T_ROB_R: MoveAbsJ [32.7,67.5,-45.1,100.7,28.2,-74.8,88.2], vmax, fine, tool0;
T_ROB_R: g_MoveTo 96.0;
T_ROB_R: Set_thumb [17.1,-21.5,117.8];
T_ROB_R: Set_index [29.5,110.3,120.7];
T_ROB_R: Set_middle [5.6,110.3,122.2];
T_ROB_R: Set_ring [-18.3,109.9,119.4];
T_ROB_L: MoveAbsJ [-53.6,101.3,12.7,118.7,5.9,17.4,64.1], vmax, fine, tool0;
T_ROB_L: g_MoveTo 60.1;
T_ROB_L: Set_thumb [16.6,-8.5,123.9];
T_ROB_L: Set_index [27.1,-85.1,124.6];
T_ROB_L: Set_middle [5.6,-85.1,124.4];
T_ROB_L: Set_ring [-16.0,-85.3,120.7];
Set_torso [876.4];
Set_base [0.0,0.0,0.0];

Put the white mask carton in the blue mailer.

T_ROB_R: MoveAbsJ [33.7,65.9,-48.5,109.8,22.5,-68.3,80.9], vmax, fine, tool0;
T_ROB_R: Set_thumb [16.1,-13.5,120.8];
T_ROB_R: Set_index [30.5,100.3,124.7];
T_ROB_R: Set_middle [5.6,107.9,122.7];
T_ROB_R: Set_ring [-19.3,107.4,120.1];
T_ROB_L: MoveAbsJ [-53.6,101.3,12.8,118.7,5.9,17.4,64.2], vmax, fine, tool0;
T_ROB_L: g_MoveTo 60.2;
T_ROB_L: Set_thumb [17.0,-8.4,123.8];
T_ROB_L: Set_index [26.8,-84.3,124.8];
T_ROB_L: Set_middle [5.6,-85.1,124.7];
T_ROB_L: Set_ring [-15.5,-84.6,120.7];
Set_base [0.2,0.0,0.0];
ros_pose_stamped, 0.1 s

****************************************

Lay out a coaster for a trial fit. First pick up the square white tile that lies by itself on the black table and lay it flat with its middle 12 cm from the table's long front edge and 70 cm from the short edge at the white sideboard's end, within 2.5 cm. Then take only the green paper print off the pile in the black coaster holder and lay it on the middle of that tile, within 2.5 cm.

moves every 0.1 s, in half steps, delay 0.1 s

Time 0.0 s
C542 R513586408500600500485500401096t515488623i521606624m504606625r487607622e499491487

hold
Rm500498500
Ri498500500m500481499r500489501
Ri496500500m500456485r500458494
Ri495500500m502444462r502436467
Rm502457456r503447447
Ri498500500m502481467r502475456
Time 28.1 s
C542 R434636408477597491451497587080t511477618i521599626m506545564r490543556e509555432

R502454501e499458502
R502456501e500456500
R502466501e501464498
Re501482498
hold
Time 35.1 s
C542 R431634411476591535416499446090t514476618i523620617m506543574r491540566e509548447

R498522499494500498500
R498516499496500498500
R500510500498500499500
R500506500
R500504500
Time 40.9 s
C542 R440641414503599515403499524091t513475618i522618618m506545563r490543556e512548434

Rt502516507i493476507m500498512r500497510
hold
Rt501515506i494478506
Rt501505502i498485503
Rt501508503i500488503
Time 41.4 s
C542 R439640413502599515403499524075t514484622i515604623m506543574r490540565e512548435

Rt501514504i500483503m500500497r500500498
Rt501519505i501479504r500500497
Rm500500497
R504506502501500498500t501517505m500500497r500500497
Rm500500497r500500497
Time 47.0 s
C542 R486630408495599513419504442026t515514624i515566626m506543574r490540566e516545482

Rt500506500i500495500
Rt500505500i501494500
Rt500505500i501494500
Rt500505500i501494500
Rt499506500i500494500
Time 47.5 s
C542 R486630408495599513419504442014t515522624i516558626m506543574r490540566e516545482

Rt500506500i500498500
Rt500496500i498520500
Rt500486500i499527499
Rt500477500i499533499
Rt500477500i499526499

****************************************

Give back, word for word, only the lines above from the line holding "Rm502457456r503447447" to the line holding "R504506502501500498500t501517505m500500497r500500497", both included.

Rm502457456r503447447
Ri498500500m502481467r502475456
Time 28.1 s
C542 R434636408477597491451497587080t511477618i521599626m506545564r490543556e509555432

R502454501e499458502
R502456501e500456500
R502466501e501464498
Re501482498
hold
Time 35.1 s
C542 R431634411476591535416499446090t514476618i523620617m506543574r491540566e509548447

R498522499494500498500
R498516499496500498500
R500510500498500499500
R500506500
R500504500
Time 40.9 s
C542 R440641414503599515403499524091t513475618i522618618m506545563r490543556e512548434

Rt502516507i493476507m500498512r500497510
hold
Rt501515506i494478506
Rt501505502i498485503
Rt501508503i500488503
Time 41.4 s
C542 R439640413502599515403499524075t514484622i515604623m506543574r490540565e512548435

Rt501514504i500483503m500500497r500500498
Rt501519505i501479504r500500497
Rm500500497
R504506502501500498500t501517505m500500497r500500497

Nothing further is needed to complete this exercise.